说明：append函数主要用做向事务日志中添加一个条目，其大体步骤如下

　　① 检查TxnHeader是否为空，若不为空，则进入②，否则，直接返回false

　　② 检查logStream是否为空(初始化为空)，若不为空，则进入③，否则，进入⑤

　　③ 初始化写数据相关的流和FileHeader，并序列化FileHeader至指定文件，进入④

　　④ 强制刷新（保证数据存到磁盘），并获取当前写入数据的大小。进入⑤

　　⑤ 填充数据，填充0，进入⑥

　　⑥ 将事务头和事务序列化成ByteBuffer（使用Util.marshallTxnEntry函数），进入⑦

　　⑦ 使用Checksum算法更新步骤⑥的ByteBuffer。进入⑧

　　⑧ 将更新的ByteBuffer写入磁盘文件，返回true

append间接调用了padLog函数，其源码如下　

public static long padLogFile(FileOutputStream f,long currentSize,
                              long preAllocSize) throws IOException{
    // 获取位置
    long position = f.getChannel().position();
    if (position + 4096 >= currentSize) { // 计算后是否大于当前大小
        // 重新设置当前大小，剩余部分填充0
        currentSize = currentSize + preAllocSize;
        fill.position(0);
        f.getChannel().write(fill, currentSize-fill.remaining());
    }
    return currentSize;
}

说明：padLog其主要作用是当文件大小不满64MB时，向文件填充0以达到64MB大小。

2. getLogFiles函数　

public static File[] getLogFiles(File[] logDirList,long snapshotZxid) {
    // 按照zxid对文件进行排序
    List<File> files = Util.sortDataDir(logDirList, "log", true);
    long logZxid = 0;
    // Find the log file that starts before or at the same time as the
    // zxid of the snapshot
    for (File f : files) { // 遍历文件
        // 从文件中获取zxid
        long fzxid = Util.getZxidFromName(f.getName(), "log");
        if (fzxid > snapshotZxid) { // 跳过大于snapshotZxid的文件
            continue;
        }
        // the files
        // are sorted with zxid's
        if (fzxid > logZxid) { // 找出文件中最大的zxid(同时还需要小于等于snapshotZxid)
            logZxid = fzxid;
        }
    }
    // 文件列表
    List<File> v=new ArrayList<File>(5);
    for (File f : files) { // 再次遍历文件
        // 从文件中获取zxid
        long fzxid = Util.getZxidFromName(f.getName(), "log");
        if (fzxid < logZxid) { // 跳过小于logZxid的文件
            continue;
        }
        // 添加
        v.add(f);
    }
    // 转化成File[] 类型后返回
    return v.toArray(new File[0]);
}

说明：该函数的作用是找出刚刚小于或者等于snapshot的所有log文件。其步骤大致如下。

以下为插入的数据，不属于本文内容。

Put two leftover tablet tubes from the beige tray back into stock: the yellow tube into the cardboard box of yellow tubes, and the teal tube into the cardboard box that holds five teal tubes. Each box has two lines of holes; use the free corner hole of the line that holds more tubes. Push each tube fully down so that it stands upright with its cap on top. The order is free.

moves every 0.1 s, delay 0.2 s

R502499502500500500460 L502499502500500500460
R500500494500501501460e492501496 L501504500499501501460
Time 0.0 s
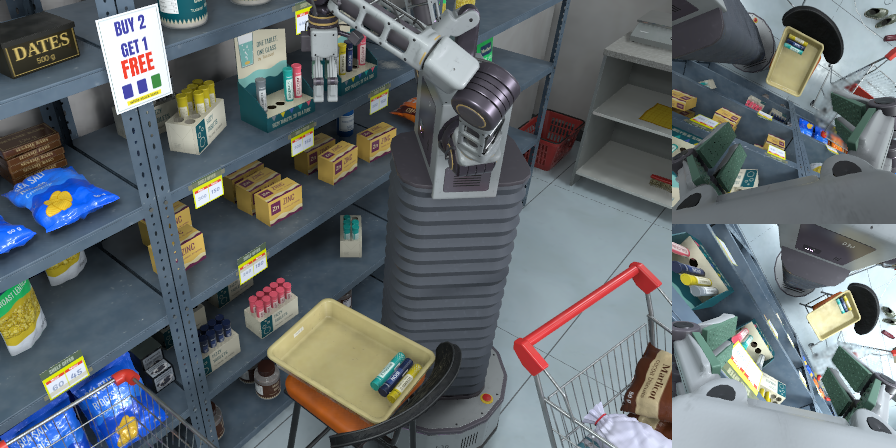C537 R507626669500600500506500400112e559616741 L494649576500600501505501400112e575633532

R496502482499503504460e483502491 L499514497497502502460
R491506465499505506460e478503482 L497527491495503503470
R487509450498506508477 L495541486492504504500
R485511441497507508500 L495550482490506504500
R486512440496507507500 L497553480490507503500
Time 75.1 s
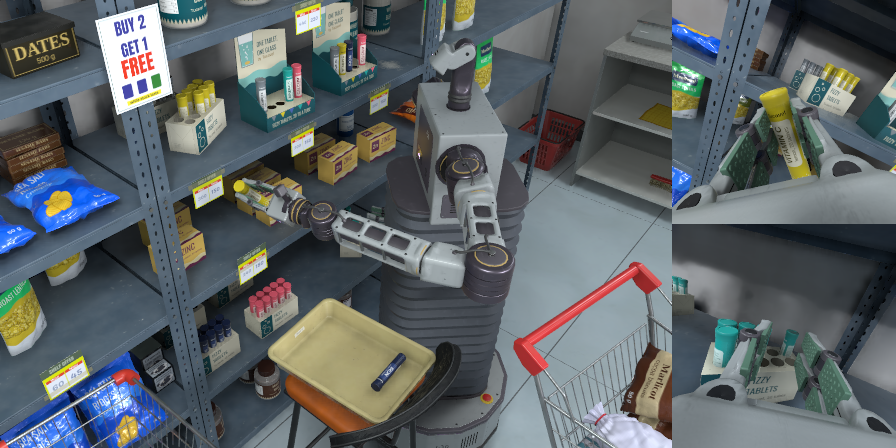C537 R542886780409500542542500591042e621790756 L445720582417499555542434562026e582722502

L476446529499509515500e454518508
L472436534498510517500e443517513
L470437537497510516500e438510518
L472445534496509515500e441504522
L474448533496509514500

　　① 对所有log文件按照zxid进行升序排序，进入②

　　② 遍历所有log文件并记录刚刚小于或等于给定snapshotZxid的log文件的logZxid，进入③

　 ③ 再次遍历log文件，添加zxid大于等于步骤②中的logZxid的所有log文件，进入④

　　④ 转化后返回

getLogFiles函数调用了sortDataDir，其源码如下

public static List<File> sortDataDir(File[] files, String prefix, boolean ascending)
{
    if(files==null) 
        return new ArrayList<File>(0);
    // 转化为列表
    List<File> filelist = Arrays.asList(files);
    // 进行排序，Comparator是关键，根据zxid进行排序
    Collections.sort(filelist, new DataDirFileComparator(prefix, ascending));
    return filelist;
}

说明：getLogFiles其用于排序log文件，可以选择根据zxid进行升序或降序。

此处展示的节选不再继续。